RISKS.ID – Pemerintah melalui Danantara mulai mempercepat pembangunan fasilitas pengolahan sampah menjadi energi listrik (PSEL) di Jakarta. Nilai investasi yang disiapkan mencapai sekitar 1 miliar dolar AS atau setara Rp17,3 triliun. Proyek ini ditargetkan menjadi solusi jangka panjang atas persoalan sampah ibu kota.
CEO Danantara, Rosan Roeslani, menjelaskan bahwa kapasitas awal fasilitas dirancang mampu mengolah sekitar 8.000 ton sampah per hari. Namun, pemerintah mendorong peningkatan kapasitas agar dampaknya lebih signifikan terhadap penanganan sampah.
Menurut Rosan, kapasitas tersebut berpotensi ditingkatkan hingga 10.000 sampai 12.000 ton per hari. Langkah ini dinilai penting untuk mengurangi beban Tempat Pengolahan Sampah Terpadu (TPST) Bantar Gebang yang selama ini menampung sampah dalam jumlah besar.
Selain menangani sampah baru, proyek ini juga ditujukan untuk mengolah tumpukan sampah lama yang telah mengendap bertahun-tahun. Dengan kapasitas yang lebih besar, diharapkan proses pembersihan dapat berjalan lebih cepat dan efektif.
Kesepakatan kerja sama antara Danantara dan Pemerintah Provinsi DKI Jakarta telah dituangkan dalam nota kesepahaman (MoU). Dalam perjanjian tersebut, Pemprov DKI bertanggung jawab menyediakan pasokan sampah serta lahan untuk pembangunan fasilitas.
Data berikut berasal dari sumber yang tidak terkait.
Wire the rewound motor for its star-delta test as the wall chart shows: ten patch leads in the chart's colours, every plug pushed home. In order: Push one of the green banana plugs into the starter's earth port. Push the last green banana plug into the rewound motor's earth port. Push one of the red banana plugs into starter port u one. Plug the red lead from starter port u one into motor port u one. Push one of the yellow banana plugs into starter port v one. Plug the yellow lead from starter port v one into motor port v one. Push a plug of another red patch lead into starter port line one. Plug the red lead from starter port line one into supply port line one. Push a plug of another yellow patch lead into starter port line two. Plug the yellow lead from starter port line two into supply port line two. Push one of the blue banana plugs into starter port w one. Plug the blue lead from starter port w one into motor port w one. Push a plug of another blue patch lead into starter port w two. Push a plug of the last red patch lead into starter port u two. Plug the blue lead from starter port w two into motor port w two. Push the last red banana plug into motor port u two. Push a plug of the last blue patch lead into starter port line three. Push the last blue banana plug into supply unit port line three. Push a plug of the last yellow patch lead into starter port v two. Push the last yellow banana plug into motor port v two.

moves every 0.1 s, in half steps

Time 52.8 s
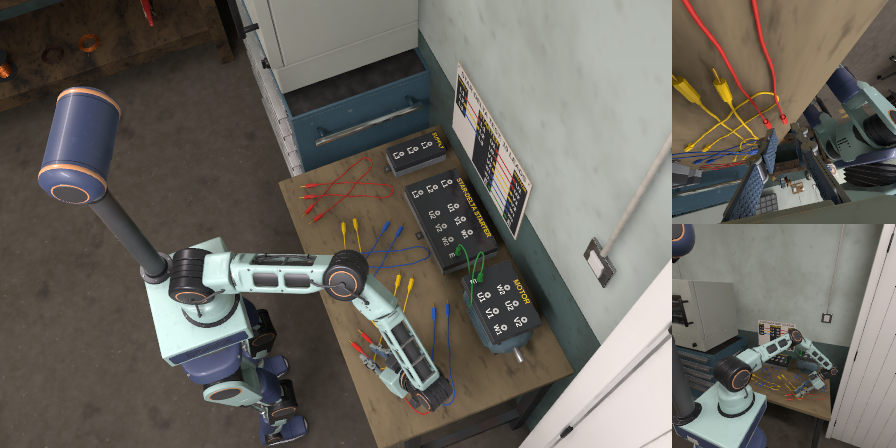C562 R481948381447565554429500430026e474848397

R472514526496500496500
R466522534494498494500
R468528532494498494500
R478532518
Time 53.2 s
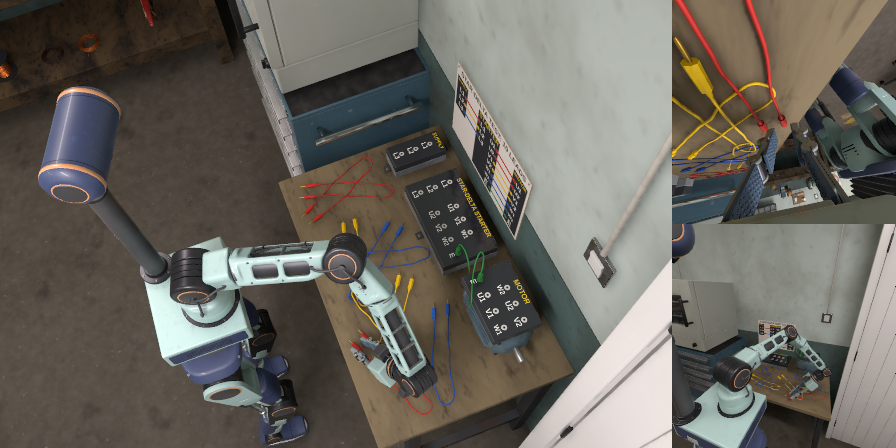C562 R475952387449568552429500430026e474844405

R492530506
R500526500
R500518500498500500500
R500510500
PSEL yang akan dibangun mengandalkan teknologi ramah lingkungan untuk mengubah sampah menjadi energi listrik. Konsep ini menjadi bagian dari strategi transisi energi sekaligus mengurangi ketergantungan pada sumber energi fosil.
Tidak hanya Jakarta, pemerintah juga berencana memperluas proyek serupa ke berbagai daerah lain. Menteri Koordinator Bidang Pangan, Zulkifli Hasan, menyebut sejumlah kota seperti Yogyakarta, Surabaya, Medan, hingga Bogor Raya akan masuk dalam tahap pengembangan berikutnya.
Jika terealisasi sesuai target, proyek ini berpotensi menjadi salah satu fasilitas pengolahan sampah terbesar di Asia Tenggara. Selain menyelesaikan persoalan sampah, inisiatif ini juga membuka peluang baru dalam pengembangan energi terbarukan di Indonesia.